NS : D’ou cette appellation peu commune en horlogerie. Le succès d’Hublot va aiguiser d’autres appetits…
Oui Hublot a connu une ascension fulgurante, en croulant sous les récompenses et les succès commerciaux. Je dois à ce titre souligner le formidable travail accompli par les équipes qui a l’époque ont pris le risque de me rejoindre. Dès lors, en 2008, lorsque le groupe LVMH nous a fait une offre, j’ai compris qu’il était pour nous indispensable de s’appuyer sur la puissance d’un groupe. Les années 2000 ont vu le marché horloger exploser sous l’impulsion des « Brics » (Bresil, Russie, Inde, Chine…) et il fallait un investisseur solide pour permettre à la marque de se doter d’un outil de production performant, comme notre usine de 6000 m2.
NS : Pour finir, parlez moi de cette dernière déclinaison « denim » qui nous a réunis aujourd’hui à Samnaun.
Nous sommes ici à 3000 mètres au cœur des Alpes Austrio Suisse, dans le village natal de Tina Zegg, Samnaun. Tina et son mari Carlo Cerlatti, sont les fondateurs de la célèbre boutique éponyme de Monaco et des grands revendeurs Hublot. Lorsque Tina est venue me voir cet automne, elle portait comme toujours, un de ses incroyables jeans dont elle raffole, et une belle idée en tête : dès lors que le jean est devenu un objet de luxe dont se sont emparés toutes les marques, pourquoi n’aurait-il pas sa place dans un cadran de montre ? L’idée est séduisante, mais il faut d’une part que la célèbre toile reçoive un traitement spécial pour ne pas qu’elle peluche, et d’autre part, qu’elle soit affinée de près de 70% pour ne pas gêner le ballet des aiguilles. En décembre, nous avons sorti un proto très encourageant. Dès lors, cette série ouvrait tous les champs des possibles en terme personnalisation, ce dont nos clients sont très friands. En Janvier à Genève, nous l’avons présenté à nos détaillants et le succès a été immédiat.

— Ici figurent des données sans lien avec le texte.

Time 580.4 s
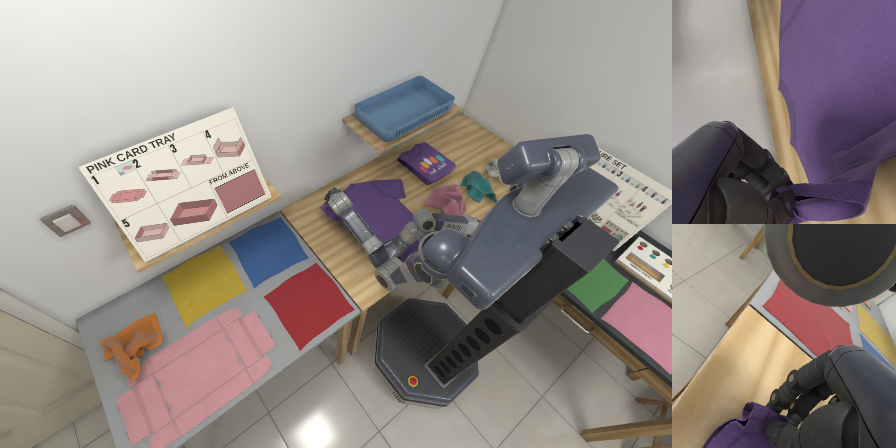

NS : Comme toujours, vous avez su convaincre LA bonne personne pour devenir l’ambassadrice Hublot de ce modèle.
Quel bonheur ! Maria Riesch, triple championne olympique et 24 victoires en coupe du monde de ski. Le plus beau palmarès de l’histoire du ski féminin ! Pour nous, cette journée de ski qu’elle nous accorde aujourd’hui entre deux épreuves du championnat, est un cadeau du ciel. Tina Zegg, l’enfant du pays, a grandi entre deux piquets de slalom. Pour le fan de ski que je suis, jamais je n’ai été aussi bien accompagné sur un télé-siège ! La station, fondée par la famille de Tina, est un diamant à elle seule. La qualité de l’accueil délivré par son père Hubert, et son frère Olivier, rend le départ encore plus difficile ! Mais demain, je dois rejoindre Nyon. Bâle approche à grand pas et Hublot va y encore déployer des trésors de nouveautés.